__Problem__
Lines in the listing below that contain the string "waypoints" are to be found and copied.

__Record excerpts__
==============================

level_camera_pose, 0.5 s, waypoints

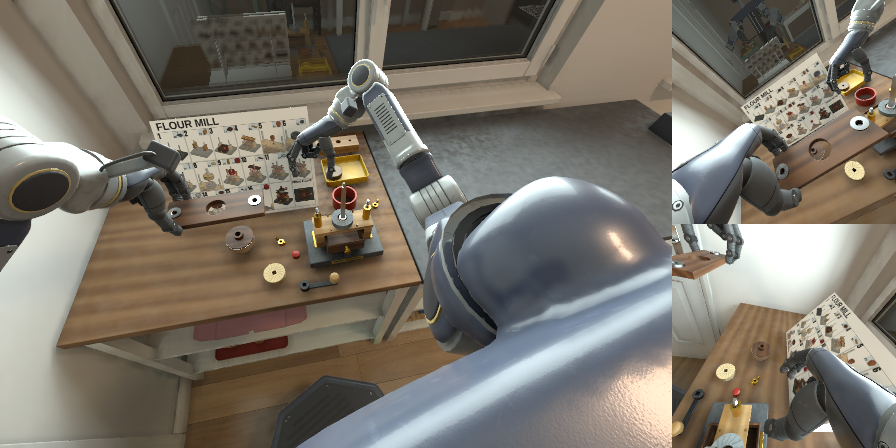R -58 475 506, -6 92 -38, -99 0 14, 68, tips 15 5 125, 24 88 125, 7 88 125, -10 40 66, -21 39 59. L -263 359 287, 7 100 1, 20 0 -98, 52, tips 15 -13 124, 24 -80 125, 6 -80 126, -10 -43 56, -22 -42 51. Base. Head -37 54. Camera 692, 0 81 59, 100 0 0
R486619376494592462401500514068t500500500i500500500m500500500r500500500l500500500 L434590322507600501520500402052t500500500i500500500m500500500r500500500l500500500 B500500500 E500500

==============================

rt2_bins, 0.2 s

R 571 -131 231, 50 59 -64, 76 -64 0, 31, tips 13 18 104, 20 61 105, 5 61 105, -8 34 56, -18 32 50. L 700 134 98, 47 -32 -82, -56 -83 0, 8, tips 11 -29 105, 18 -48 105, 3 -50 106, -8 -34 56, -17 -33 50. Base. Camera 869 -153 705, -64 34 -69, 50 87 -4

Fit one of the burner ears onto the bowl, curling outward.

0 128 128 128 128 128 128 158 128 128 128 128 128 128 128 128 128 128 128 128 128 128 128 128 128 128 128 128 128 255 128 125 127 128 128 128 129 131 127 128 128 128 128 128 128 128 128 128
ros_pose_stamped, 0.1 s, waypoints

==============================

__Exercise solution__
level_camera_pose, 0.5 s, waypoints
ros_pose_stamped, 0.1 s, waypoints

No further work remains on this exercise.